Favour O
- Research Program Mentor
PhD candidate at Massachusetts Institute of Technology (MIT)
Expertise
Tissue engineering, cancer immuno-engineering , drug delivery.
Bio
Favour is a PhD candidate in the lab of Professor David Mooney at Harvard. He is in the Harvard-MIT medical engineering and medical physics program. Favour loves tackling problems that significantly impact the quality of human life. Whenever Favour is outside of lab, he enjoys working out, reading, hiking, playing the guitar, and hanging out with friends.Project ideas
Modulation of the Osteoarthritic Niche
Osteoarthritis (OA) is a chronic degenerative joint disease that affects millions of individuals worldwide, leading to joint pain, stiffness, and decreased mobility. Despite being a prevalent disease affecting millions of individuals, the current treatments are limited and often involve invasive surgery. The key underlying factor that contributes to OA progression is the imbalance between pro-inflammatory and anti-inflammatory immune cells. Specifically, the presence of elevated levels of IL-17, a pro-inflammatory cytokine, is associated with joint degradation and cartilage loss. There remains a significant unmet need for effective therapies that address the underlying causes of OA and support joint repair and regeneration. We can think through ways of trying to control the types of cytokines that are present in osteoarthritis.
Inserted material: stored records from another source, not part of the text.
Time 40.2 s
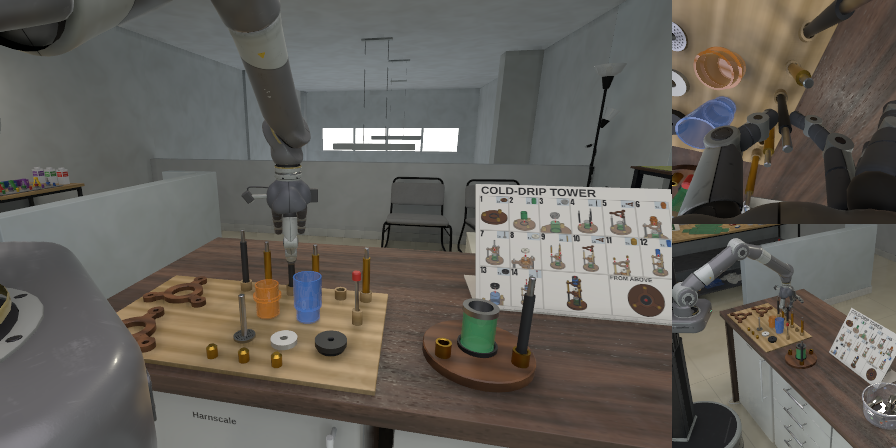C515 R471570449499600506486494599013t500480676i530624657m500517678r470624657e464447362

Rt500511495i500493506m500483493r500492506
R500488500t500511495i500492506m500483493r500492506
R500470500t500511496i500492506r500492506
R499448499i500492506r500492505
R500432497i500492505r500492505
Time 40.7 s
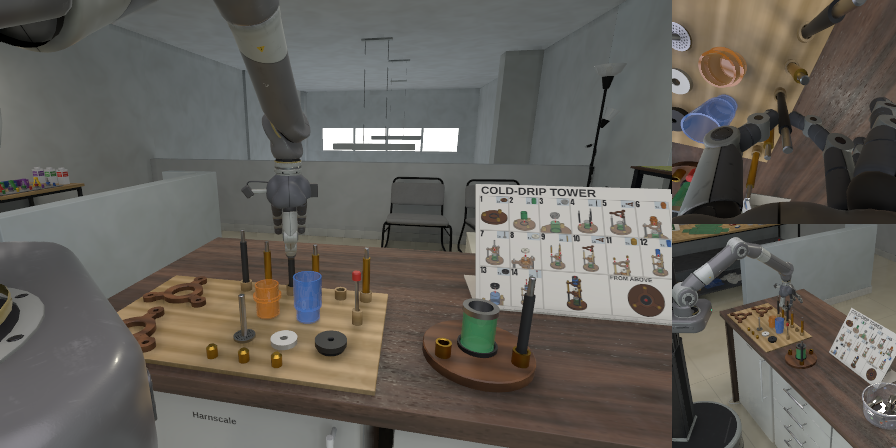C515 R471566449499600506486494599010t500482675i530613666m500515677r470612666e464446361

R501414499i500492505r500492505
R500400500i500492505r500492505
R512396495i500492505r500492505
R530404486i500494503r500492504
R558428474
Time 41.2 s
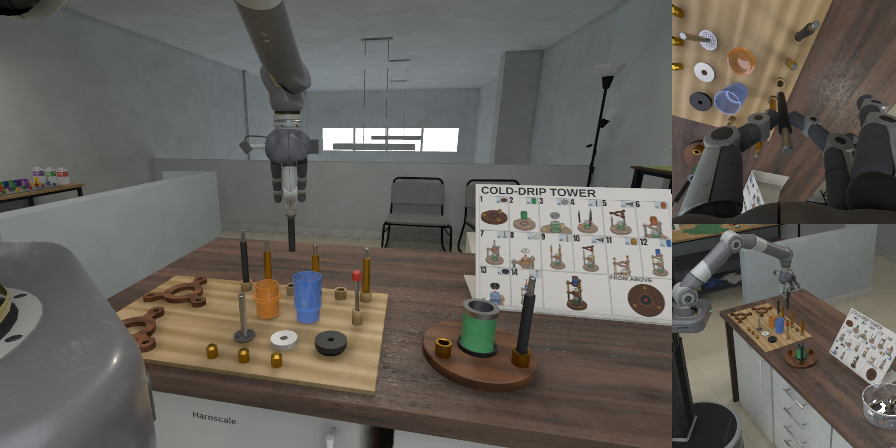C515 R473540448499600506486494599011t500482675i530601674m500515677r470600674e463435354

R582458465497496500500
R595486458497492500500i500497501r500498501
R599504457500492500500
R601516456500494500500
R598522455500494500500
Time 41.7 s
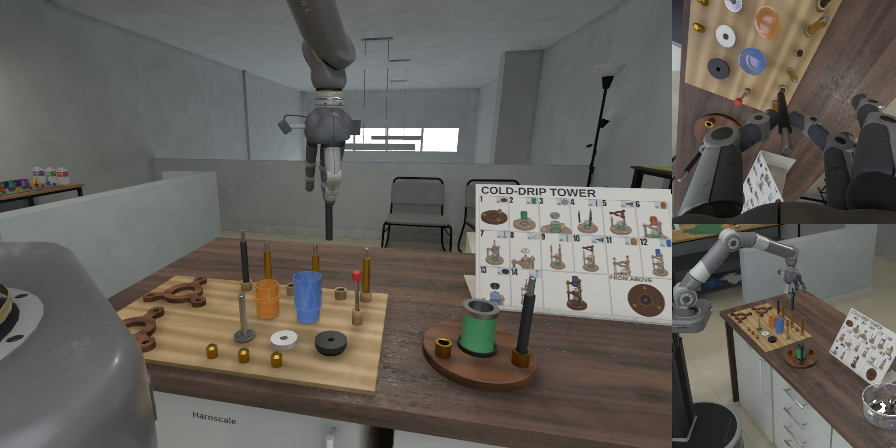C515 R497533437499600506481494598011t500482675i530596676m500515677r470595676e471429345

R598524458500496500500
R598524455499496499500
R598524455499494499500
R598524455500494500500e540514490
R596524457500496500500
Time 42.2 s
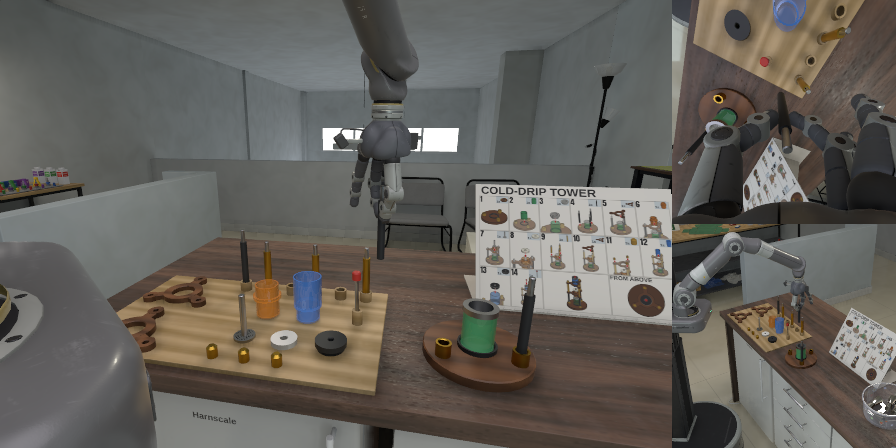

Improved Bone Screws for Fracture Fixation
Bone screws for fracture fixation are typically fabricated from rigid or elastic materials such as metal alloys, which offer limited flexibility. However, bone tissue is a nonlinear viscoelastic material that can undergo significant mechanical deformation during movement or weight-bearing activities. The use of traditional metal screws may cause damage to the surrounding bone tissue and limit the potential for healing. Furthermore, bone screws are often repurposed for vastly different types of fractures, rather than being optimized for specific applications. By first characterizing the fracture site and surrounding tissue, and then designing a technology tailored to the particular injury, bone screws may be more adaptable and offer better support to the fracture site.
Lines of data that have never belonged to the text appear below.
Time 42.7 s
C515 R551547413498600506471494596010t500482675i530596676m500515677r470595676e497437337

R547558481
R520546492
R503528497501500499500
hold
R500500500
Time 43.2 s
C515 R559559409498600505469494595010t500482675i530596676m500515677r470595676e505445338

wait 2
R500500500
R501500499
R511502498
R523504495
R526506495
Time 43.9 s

Improving T-cell Function in the Setting of Cancer
Multiple approaches have been developed to enhance the efficacy of T cells against cancer: including therapeutic cancer vaccination and adoptive T cell therapy. These approaches aim to generate host T cell responses against cancer antigens, and reinfuse ex vivo manipulated T cells into patients, respectively. The adoptive T cell therapy is approach has been successful in blood-based tumors and melanomas, while solid tumors like pancreatic ductal carcinoma, prostate cancer, and colorectal cancer have not been helped by the new therapies. It has been shown that murine and human derived T-cells activated in an hypoxic state are better effectors compared to T-cells activated in a normal oxygen environment. The findings, however, also reveal increased T-cell death and limited proliferation, which are areas needing optimization for an effective adoptive transfer therapy. Can sequential hypoxic training of these T-cells prior to interaction with the tumor microenvironment improve T-cell survival? What factors can be optimized to improve T-cell function in cancer?